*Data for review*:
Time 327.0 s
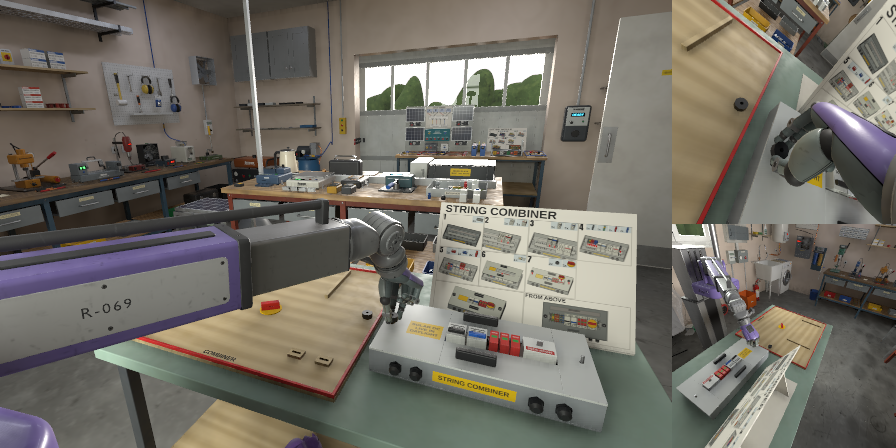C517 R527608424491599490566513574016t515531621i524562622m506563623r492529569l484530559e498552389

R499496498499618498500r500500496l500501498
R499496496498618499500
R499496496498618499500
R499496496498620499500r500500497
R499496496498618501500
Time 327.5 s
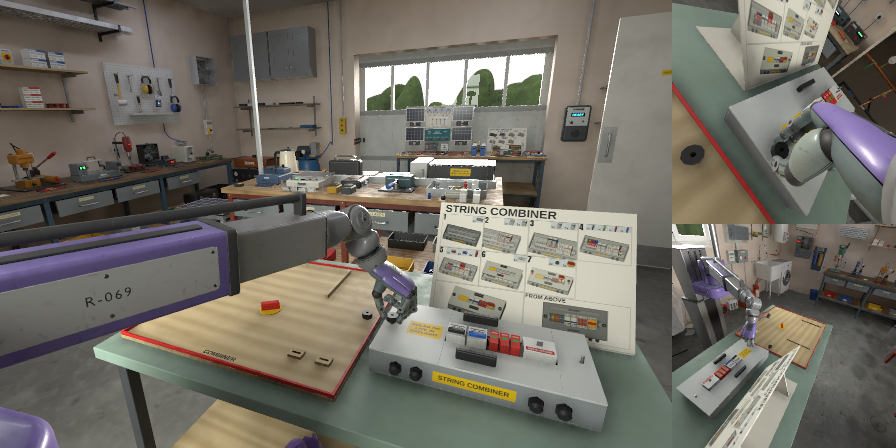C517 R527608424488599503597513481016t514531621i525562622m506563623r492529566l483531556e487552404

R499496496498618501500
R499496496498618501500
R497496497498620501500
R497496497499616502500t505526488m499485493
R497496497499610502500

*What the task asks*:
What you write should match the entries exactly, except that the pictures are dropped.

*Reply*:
Time 327.0 s
C517 R527608424491599490566513574016t515531621i524562622m506563623r492529569l484530559e498552389

R499496498499618498500r500500496l500501498
R499496496498618499500
R499496496498618499500
R499496496498620499500r500500497
R499496496498618501500
Time 327.5 s
C517 R527608424488599503597513481016t514531621i525562622m506563623r492529566l483531556e487552404

R499496496498618501500
R499496496498618501500
R497496497498620501500
R497496497499616502500t505526488m499485493
R497496497499610502500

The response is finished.